There’s a subtle art to crafting the perfect hourlong festival set. Keep the dial cranked to “11” the whole time and you risk burning yourself and your audience out before reaching the halfway mark. Throw in too many deep cuts or slow songs and your viewers will seek refuge among one of a half-dozen other concurrent performances. A successful festival set requires a deft blend of hooks, dynamics and raw power, and on the third and final day of Austin City Limits’ first weekend, three vastly different rock bands — Duran Duran, Greta Van Fleet and White Reaper — employed those elements in different proportions, and to varying degrees of success....
Thankfully, a group of bona fide legends emerged just two hours later to show the kiddos what a real rock show looks like. Filling in at the 11th hour for Stevie Nicks (who canceled her remaining 2021 shows in August over COVID concerns), Duran Duran got down to business right away, opening their 60-minute set with the one-two punch of “The Reflex” and “Notorious,” anchored by Nick Rhodes’ futuristic synth arpeggios and John Taylor and Roger Taylor’s urgent drum-and-bass grooves. Frontman Simon Le Bon scaled his upper vocal register with ease, his lithe tenor sounding no worse for wear after 40-plus years of performing.
And boy, did he perform, skipping, twirling and dancing across the stage with the guileless enthusiasm of a local artist who just landed their first midday festival slot. Here’s a man who tasted every delicacy, indulged in every vice and saw every corner of the world in his heyday — and on Sunday night, he still wanted more.
“Did you have a nice weekend? Make any new friends?” Le Bon asked the crowd with a devilish grin. “Have a flirt? Listen to some good music? Have a little drinky? Smoke a little doobie?” He briefly turned serious as he introduced the tender ballad “Ordinary World” (“There were times over the last two years when it felt like it was never gonna happen again, but here we are”), but for the most part, the band stuck to transcendent, up-tempo dancefloor anthems, including the chart-topping James Bond theme “A View to a Kill,” the sleazy electro-trash gem “Girls on Film” and, of course, the euphoric pop-rock smash “Hungry Like the Wolf.”

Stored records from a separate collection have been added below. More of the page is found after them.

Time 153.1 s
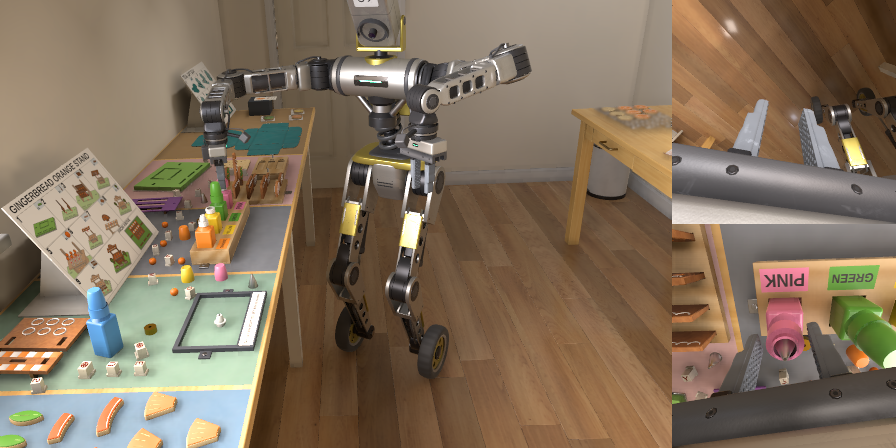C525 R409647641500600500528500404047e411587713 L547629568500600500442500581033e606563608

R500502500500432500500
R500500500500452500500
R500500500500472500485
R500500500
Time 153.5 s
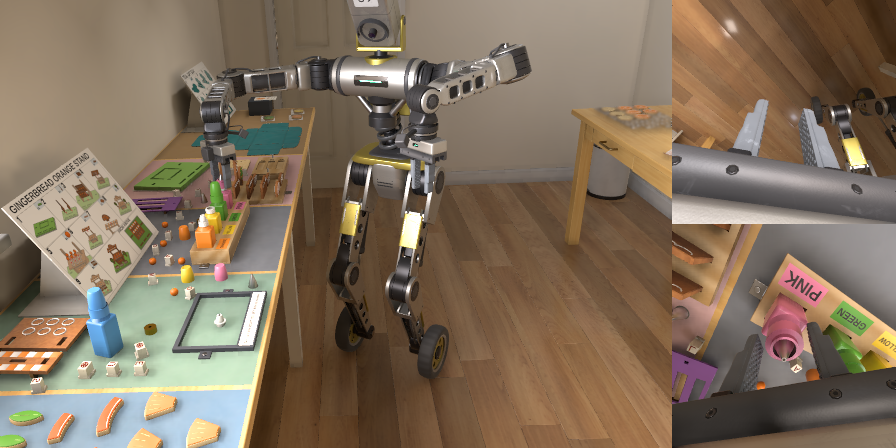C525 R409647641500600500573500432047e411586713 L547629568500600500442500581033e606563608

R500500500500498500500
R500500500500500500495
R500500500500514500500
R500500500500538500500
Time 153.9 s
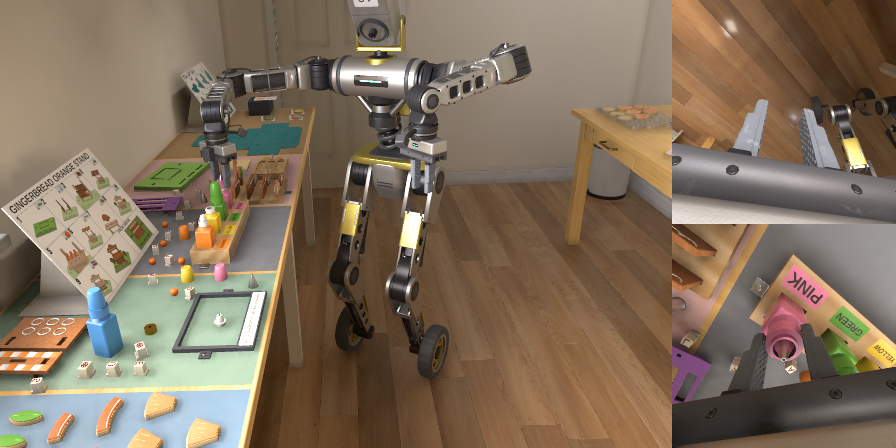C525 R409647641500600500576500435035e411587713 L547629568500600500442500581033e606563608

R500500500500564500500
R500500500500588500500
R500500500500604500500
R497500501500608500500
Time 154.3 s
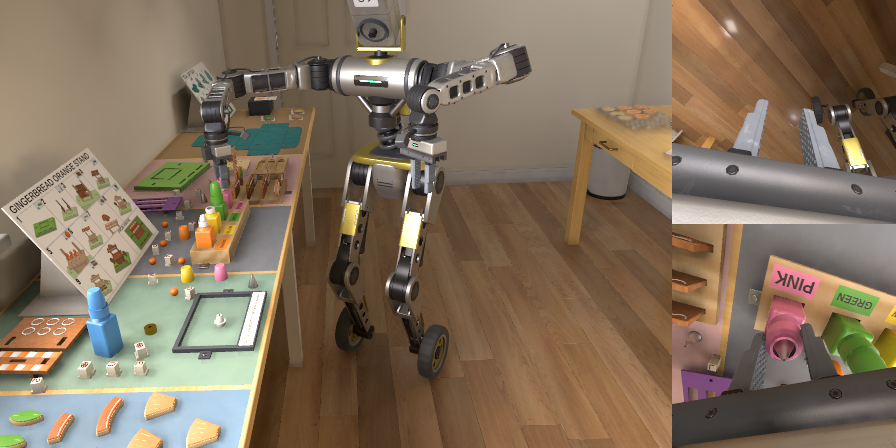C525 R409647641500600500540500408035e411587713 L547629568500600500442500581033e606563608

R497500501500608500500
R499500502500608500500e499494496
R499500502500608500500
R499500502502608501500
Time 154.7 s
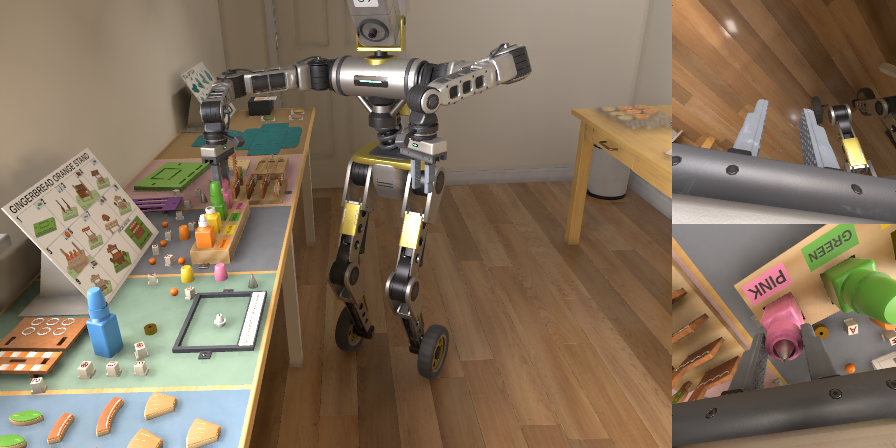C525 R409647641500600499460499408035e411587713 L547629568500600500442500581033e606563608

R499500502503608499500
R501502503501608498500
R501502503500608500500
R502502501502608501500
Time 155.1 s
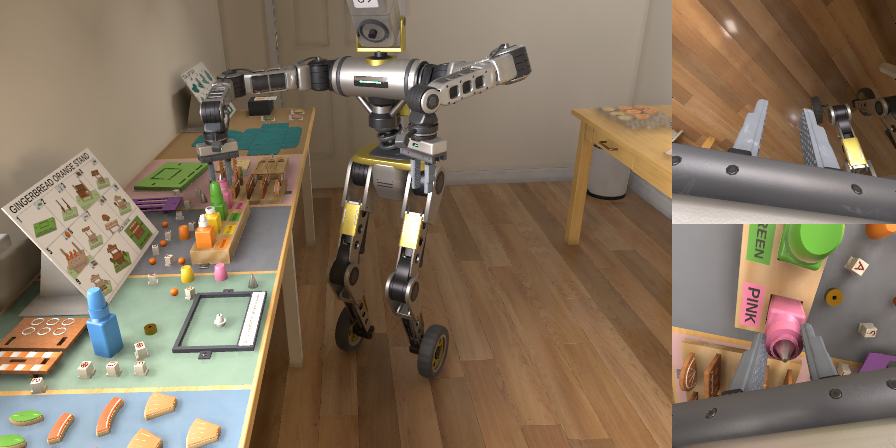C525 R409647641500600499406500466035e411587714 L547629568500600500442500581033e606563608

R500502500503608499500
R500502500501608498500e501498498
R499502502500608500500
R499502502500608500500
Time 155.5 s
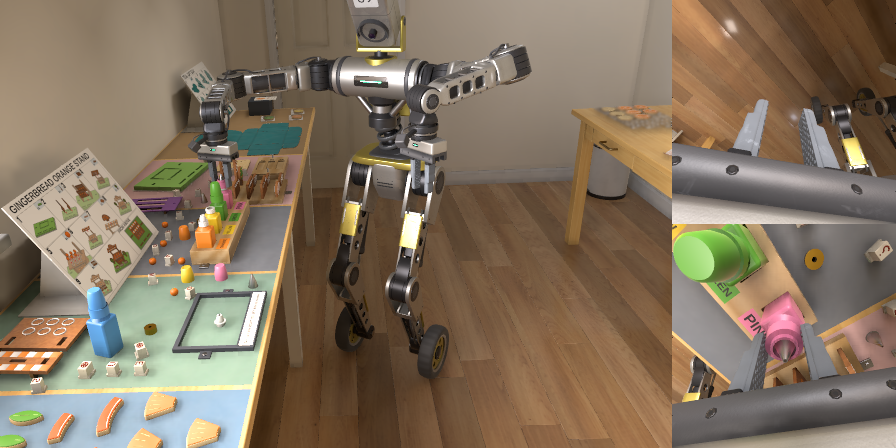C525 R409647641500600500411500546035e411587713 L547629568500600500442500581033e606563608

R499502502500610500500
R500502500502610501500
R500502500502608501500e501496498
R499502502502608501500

A cover of Grandmaster Melle Mel’s “White Lines” fit like a glove, and the moody synth ballad “Save a Prayer” served as a palate cleanser before a soul-cleansing encore performance of “Rio.” The latter took Duran Duran about five minutes over their scheduled set time; fans would have happily accepted another 25. Instead, the band went out on a triumphant high note, accomplishing that rare feat characterizing the best hourlong festival sets — they left the audience wanting more.